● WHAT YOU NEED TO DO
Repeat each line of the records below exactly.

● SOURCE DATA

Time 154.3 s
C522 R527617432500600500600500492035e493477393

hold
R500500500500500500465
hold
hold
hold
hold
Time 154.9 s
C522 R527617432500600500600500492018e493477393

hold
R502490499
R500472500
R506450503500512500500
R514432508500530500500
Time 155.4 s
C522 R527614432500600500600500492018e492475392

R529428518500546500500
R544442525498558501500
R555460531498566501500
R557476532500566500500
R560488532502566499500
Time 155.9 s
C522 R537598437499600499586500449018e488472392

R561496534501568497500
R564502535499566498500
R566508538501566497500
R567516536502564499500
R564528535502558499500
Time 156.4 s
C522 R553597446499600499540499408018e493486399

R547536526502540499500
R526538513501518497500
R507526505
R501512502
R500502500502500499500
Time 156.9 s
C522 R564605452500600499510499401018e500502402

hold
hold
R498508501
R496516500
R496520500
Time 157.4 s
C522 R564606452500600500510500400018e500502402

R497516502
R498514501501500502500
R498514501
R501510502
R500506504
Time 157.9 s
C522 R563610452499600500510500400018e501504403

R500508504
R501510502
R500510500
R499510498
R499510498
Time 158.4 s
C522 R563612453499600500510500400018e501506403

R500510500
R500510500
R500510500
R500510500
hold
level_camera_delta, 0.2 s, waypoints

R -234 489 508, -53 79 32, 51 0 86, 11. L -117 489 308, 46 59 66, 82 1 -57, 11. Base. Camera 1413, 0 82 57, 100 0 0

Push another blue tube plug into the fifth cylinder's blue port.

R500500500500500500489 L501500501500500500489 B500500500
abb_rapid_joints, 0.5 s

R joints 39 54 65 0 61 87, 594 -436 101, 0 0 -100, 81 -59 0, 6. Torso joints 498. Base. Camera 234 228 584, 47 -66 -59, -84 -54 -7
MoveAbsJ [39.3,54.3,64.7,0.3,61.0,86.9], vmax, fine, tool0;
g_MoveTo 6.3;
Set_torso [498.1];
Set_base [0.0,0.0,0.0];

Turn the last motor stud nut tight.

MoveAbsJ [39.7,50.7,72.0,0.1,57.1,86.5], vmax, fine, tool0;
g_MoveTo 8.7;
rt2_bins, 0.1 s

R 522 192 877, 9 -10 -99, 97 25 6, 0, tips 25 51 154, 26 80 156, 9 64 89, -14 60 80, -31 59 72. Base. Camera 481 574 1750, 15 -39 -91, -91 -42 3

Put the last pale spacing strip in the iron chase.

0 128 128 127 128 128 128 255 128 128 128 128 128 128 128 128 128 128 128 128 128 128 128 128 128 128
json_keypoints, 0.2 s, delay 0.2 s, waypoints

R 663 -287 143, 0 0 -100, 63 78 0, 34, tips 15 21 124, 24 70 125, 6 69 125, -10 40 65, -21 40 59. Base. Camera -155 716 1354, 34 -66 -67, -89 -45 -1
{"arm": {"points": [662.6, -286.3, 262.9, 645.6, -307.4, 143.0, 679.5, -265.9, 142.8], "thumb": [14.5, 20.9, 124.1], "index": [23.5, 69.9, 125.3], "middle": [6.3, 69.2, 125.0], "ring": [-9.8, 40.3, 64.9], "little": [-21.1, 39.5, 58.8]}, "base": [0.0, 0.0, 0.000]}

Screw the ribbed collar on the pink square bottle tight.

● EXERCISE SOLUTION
Time 154.3 s
C522 R527617432500600500600500492035e493477393

hold
R500500500500500500465
hold
hold
hold
hold
Time 154.9 s
C522 R527617432500600500600500492018e493477393

hold
R502490499
R500472500
R506450503500512500500
R514432508500530500500
Time 155.4 s
C522 R527614432500600500600500492018e492475392

R529428518500546500500
R544442525498558501500
R555460531498566501500
R557476532500566500500
R560488532502566499500
Time 155.9 s
C522 R537598437499600499586500449018e488472392

R561496534501568497500
R564502535499566498500
R566508538501566497500
R567516536502564499500
R564528535502558499500
Time 156.4 s
C522 R553597446499600499540499408018e493486399

R547536526502540499500
R526538513501518497500
R507526505
R501512502
R500502500502500499500
Time 156.9 s
C522 R564605452500600499510499401018e500502402

hold
hold
R498508501
R496516500
R496520500
Time 157.4 s
C522 R564606452500600500510500400018e500502402

R497516502
R498514501501500502500
R498514501
R501510502
R500506504
Time 157.9 s
C522 R563610452499600500510500400018e501504403

R500508504
R501510502
R500510500
R499510498
R499510498
Time 158.4 s
C522 R563612453499600500510500400018e501506403

R500510500
R500510500
R500510500
R500510500
hold
level_camera_delta, 0.2 s, waypoints

R -234 489 508, -53 79 32, 51 0 86, 11. L -117 489 308, 46 59 66, 82 1 -57, 11. Base. Camera 1413, 0 82 57, 100 0 0

Push another blue tube plug into the fifth cylinder's blue port.

R500500500500500500489 L501500501500500500489 B500500500
abb_rapid_joints, 0.5 s

R joints 39 54 65 0 61 87, 594 -436 101, 0 0 -100, 81 -59 0, 6. Torso joints 498. Base. Camera 234 228 584, 47 -66 -59, -84 -54 -7
MoveAbsJ [39.3,54.3,64.7,0.3,61.0,86.9], vmax, fine, tool0;
g_MoveTo 6.3;
Set_torso [498.1];
Set_base [0.0,0.0,0.0];

Turn the last motor stud nut tight.

MoveAbsJ [39.7,50.7,72.0,0.1,57.1,86.5], vmax, fine, tool0;
g_MoveTo 8.7;
rt2_bins, 0.1 s

R 522 192 877, 9 -10 -99, 97 25 6, 0, tips 25 51 154, 26 80 156, 9 64 89, -14 60 80, -31 59 72. Base. Camera 481 574 1750, 15 -39 -91, -91 -42 3

Put the last pale spacing strip in the iron chase.

0 128 128 127 128 128 128 255 128 128 128 128 128 128 128 128 128 128 128 128 128 128 128 128 128 128
json_keypoints, 0.2 s, delay 0.2 s, waypoints

R 663 -287 143, 0 0 -100, 63 78 0, 34, tips 15 21 124, 24 70 125, 6 69 125, -10 40 65, -21 40 59. Base. Camera -155 716 1354, 34 -66 -67, -89 -45 -1
{"arm": {"points": [662.6, -286.3, 262.9, 645.6, -307.4, 143.0, 679.5, -265.9, 142.8], "thumb": [14.5, 20.9, 124.1], "index": [23.5, 69.9, 125.3], "middle": [6.3, 69.2, 125.0], "ring": [-9.8, 40.3, 64.9], "little": [-21.1, 39.5, 58.8]}, "base": [0.0, 0.0, 0.000]}

Screw the ribbed collar on the pink square bottle tight.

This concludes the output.